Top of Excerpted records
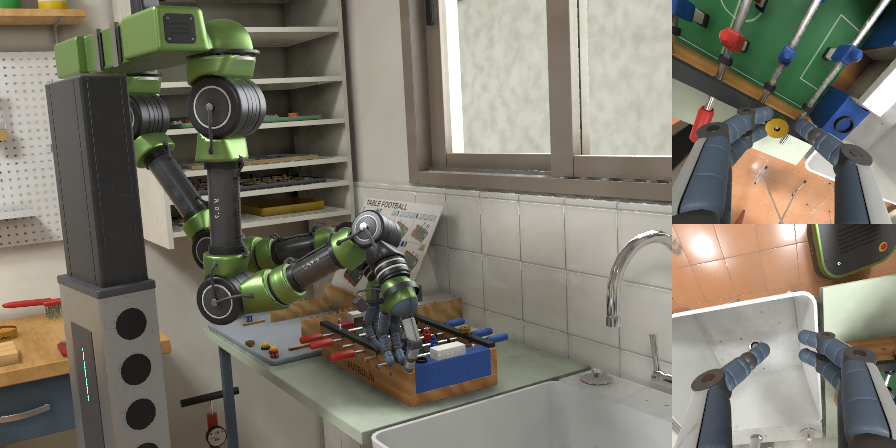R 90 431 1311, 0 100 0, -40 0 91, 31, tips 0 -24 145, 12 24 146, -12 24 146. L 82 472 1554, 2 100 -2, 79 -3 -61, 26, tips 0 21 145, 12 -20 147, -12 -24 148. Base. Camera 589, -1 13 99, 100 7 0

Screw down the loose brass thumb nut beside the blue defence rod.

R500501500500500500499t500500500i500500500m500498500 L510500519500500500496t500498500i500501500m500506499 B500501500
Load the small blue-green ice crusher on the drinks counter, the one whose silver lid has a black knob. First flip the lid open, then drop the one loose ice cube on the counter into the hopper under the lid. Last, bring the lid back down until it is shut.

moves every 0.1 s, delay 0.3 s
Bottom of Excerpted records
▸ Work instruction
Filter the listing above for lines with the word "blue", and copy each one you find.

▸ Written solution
Screw down the loose brass thumb nut beside the blue defence rod.
Load the small blue-green ice crusher on the drinks counter, the one whose silver lid has a black knob. First flip the lid open, then drop the one loose ice cube on the counter into the hopper under the lid. Last, bring the lid back down until it is shut.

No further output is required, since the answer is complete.